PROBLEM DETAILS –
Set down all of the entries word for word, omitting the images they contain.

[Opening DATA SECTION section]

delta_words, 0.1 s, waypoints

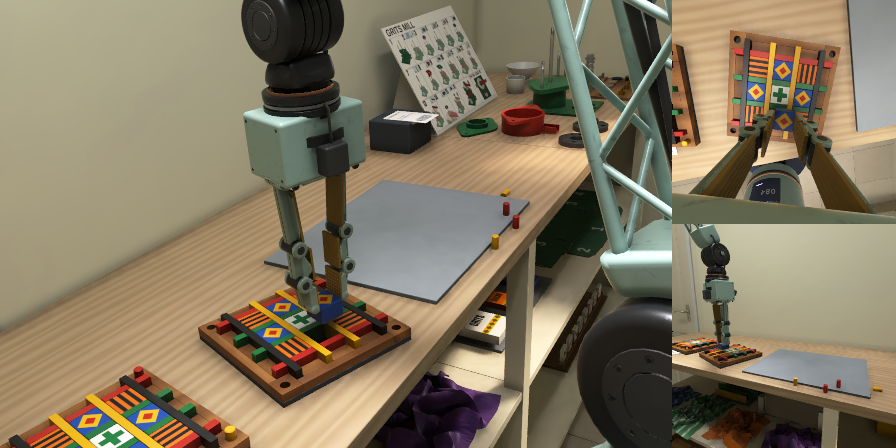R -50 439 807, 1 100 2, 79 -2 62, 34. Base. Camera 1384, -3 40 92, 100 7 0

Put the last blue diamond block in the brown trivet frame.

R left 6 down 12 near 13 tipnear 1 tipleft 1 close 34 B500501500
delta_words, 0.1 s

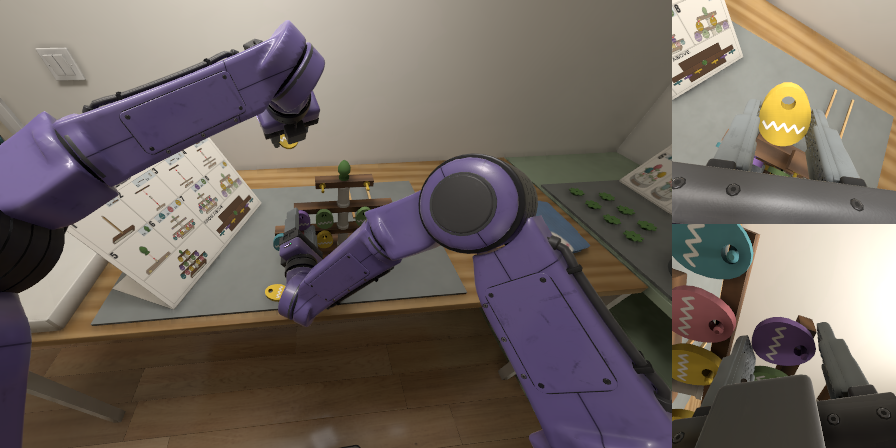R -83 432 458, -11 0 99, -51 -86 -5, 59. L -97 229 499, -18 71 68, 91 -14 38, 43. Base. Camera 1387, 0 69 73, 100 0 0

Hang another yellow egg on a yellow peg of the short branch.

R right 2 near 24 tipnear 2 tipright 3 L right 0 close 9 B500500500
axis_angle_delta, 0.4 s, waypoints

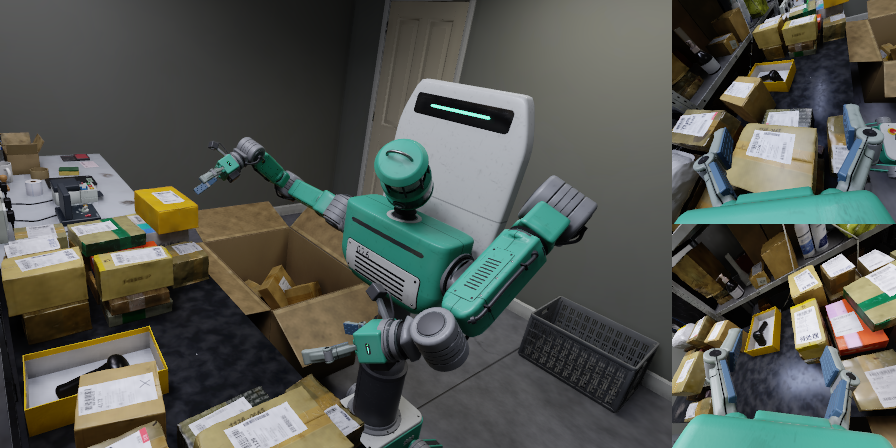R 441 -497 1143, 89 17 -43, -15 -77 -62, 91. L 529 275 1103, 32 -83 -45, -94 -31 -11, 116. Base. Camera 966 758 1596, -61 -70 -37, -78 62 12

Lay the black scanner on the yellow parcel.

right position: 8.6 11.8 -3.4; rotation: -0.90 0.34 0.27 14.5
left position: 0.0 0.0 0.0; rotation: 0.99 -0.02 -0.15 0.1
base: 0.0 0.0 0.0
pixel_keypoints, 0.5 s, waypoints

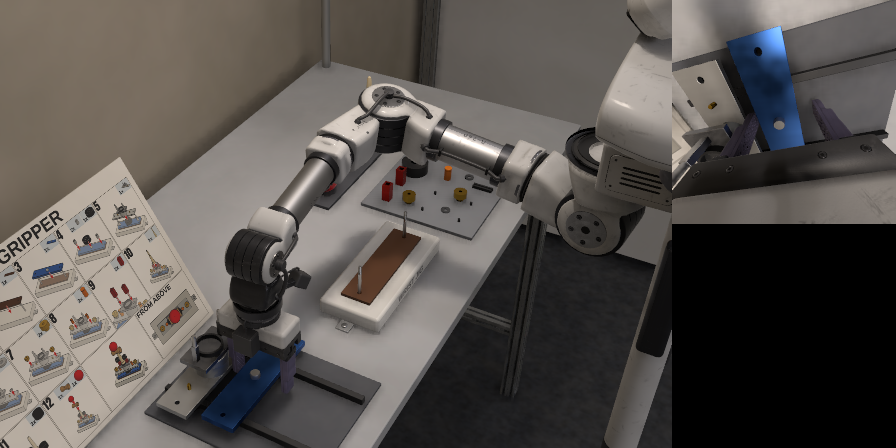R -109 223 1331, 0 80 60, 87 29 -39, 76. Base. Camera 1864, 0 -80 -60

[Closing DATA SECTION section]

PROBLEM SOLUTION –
delta_words, 0.1 s, waypoints

R -50 439 807, 1 100 2, 79 -2 62, 34. Base. Camera 1384, -3 40 92, 100 7 0

Put the last blue diamond block in the brown trivet frame.

R left 6 down 12 near 13 tipnear 1 tipleft 1 close 34 B500501500
delta_words, 0.1 s

R -83 432 458, -11 0 99, -51 -86 -5, 59. L -97 229 499, -18 71 68, 91 -14 38, 43. Base. Camera 1387, 0 69 73, 100 0 0

Hang another yellow egg on a yellow peg of the short branch.

R right 2 near 24 tipnear 2 tipright 3 L right 0 close 9 B500500500
axis_angle_delta, 0.4 s, waypoints

R 441 -497 1143, 89 17 -43, -15 -77 -62, 91. L 529 275 1103, 32 -83 -45, -94 -31 -11, 116. Base. Camera 966 758 1596, -61 -70 -37, -78 62 12

Lay the black scanner on the yellow parcel.

right position: 8.6 11.8 -3.4; rotation: -0.90 0.34 0.27 14.5
left position: 0.0 0.0 0.0; rotation: 0.99 -0.02 -0.15 0.1
base: 0.0 0.0 0.0
pixel_keypoints, 0.5 s, waypoints

R -109 223 1331, 0 80 60, 87 29 -39, 76. Base. Camera 1864, 0 -80 -60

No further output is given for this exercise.